Assuming that targeting endocytosis would be fatal for SEM-type GC cells, we tested the effectiveness of chloroquine (CQ), an anti-malarial drug known for its ability to inhibit endocytosis and lysosome function25,26. Lysosome-mediated metabolism has been found to be important for cancer cells in rapidly growing or undernourished environments41, which has indicated that CQ could be a candidate for anticancer drugs. As a result, CQ has been studied as an autolysosomal inhibitor, a p53 pathway activator, and an apoptosis inducer in pancreatic cancer, lymphoma, and glioma, respectively27,28,29. However, none of the clinical trials regarding CQ as an anticancer drug have been successful30,31,32. We speculate that the failure of clinical trials regarding CQ as an anticancer drug may have come from the lack of consideration of tumor heterogeneity. By introducing a biomarker such as CAV1, we hope to screen GC patients who may potentially benefit from CQ treatment. Our data showed that CQ treatment was significantly more effective for CAV1-positive SEM-type GC cells than for CAV1-negative non-SEM-type GC cells. We confirmed that CQ effectively blocked the engulfment of macromolecules and induced significant damage to lysosomes and mitochondria in GC cells. Interestingly, these effects occurred in both SEM-type and non-SEM-type GC cells but were much more fatal to SEM-type GC cells.

Moreover, to evaluate the effect of CQ under more physiological conditions, we generated patient-derived organoids and mouse xenograft models. We confirmed that CQ treatment significantly reduced the growth of SEM-type GC organoids and in vivo tumor size. Since patients with SEM-type GC receive little benefit from conventional chemotherapy, this tumor suppression effect of CQ is noteworthy. In addition, through analysis of snRNA sequencing data, we identified the SFRP4-high clusters as representing stem-high clusters within the SEM-type organoid. These clusters were characterized by high levels of endocytosis and the caveola pathway, making them highly responsive to CQ. Therefore, we propose the use of CQ in combination with existing anticancer drugs as a promising solution for effectively treating SEM-type gastric cancer and overcoming its limitations.

SEM-type GC tumors show high stemness, resulting in a high degree of cellular heterogeneity within the tumors. Due to this intratumoral heterogeneity, it is important to evaluate the performance of anticancer drugs at single-cell resolutions, aiming to target cells that are the primary drivers of tumor aggressiveness. Here, we conducted single-nucleus RNA sequencing with and without CQ treatment. CQ treatment successfully targeted stemness-high cell clusters with high self-renewal capabilities, higher metastatic potential, and resistance to chemotherapy. These findings suggest that CQ is a promising therapeutic regimen for targeting chemoresistant SEM-type GC cells.
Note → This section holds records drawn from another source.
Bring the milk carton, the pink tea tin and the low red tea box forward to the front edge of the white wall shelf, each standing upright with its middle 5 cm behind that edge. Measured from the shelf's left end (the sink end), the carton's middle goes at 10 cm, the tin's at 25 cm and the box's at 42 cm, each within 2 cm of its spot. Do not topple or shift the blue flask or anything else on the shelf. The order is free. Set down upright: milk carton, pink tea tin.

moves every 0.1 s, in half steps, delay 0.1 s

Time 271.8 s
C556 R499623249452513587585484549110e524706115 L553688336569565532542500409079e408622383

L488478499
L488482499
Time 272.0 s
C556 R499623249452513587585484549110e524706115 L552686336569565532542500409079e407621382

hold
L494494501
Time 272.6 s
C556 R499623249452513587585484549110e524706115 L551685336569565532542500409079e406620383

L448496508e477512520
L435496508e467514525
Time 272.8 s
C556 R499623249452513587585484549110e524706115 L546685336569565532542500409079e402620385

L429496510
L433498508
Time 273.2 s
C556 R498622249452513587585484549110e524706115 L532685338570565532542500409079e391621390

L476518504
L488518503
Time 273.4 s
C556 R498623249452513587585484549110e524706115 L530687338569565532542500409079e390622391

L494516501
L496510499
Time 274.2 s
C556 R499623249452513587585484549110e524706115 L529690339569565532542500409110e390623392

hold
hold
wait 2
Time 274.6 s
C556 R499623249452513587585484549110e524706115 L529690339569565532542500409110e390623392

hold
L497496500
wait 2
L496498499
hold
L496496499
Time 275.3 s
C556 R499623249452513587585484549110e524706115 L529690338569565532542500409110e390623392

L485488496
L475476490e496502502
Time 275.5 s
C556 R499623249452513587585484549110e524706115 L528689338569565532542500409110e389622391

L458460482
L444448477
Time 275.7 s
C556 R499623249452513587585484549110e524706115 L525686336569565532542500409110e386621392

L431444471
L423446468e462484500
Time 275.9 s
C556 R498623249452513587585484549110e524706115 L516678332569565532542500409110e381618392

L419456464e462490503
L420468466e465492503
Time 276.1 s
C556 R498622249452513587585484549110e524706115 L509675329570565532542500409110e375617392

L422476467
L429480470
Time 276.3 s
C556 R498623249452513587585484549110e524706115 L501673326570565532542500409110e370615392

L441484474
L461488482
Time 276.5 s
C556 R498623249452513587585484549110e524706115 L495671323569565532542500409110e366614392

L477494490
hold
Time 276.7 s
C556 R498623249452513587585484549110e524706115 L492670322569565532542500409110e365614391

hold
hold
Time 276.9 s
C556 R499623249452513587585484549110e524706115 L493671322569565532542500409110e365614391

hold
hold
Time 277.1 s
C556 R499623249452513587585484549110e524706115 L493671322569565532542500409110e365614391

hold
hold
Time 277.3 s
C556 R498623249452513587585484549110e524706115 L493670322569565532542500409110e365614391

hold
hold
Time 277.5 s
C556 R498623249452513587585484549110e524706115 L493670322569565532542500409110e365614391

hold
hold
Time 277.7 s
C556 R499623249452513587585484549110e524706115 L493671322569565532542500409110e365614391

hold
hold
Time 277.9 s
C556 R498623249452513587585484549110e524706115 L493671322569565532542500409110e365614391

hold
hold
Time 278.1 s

In conclusion, we demonstrated that CAV1 serves as a biomarker for SEM-type GC and that CAV1-mediated endocytosis plays a critical role in the uptake of extracellular proteins as a nutrient. Extracellular protein is an essential energy source for SEM-type GC cells, making CQ a potential anticancer drug for chemoresistant GC patients. We found that CQ greatly reduced the tumor burden in vivo and had an antiproliferative effect on patient-derived organoids from SEM-type GC tumors. Our study suggests that CQ, whose safety has already been proven, will be a therapeutic alternative for chemoresistant SEM-type GC patients.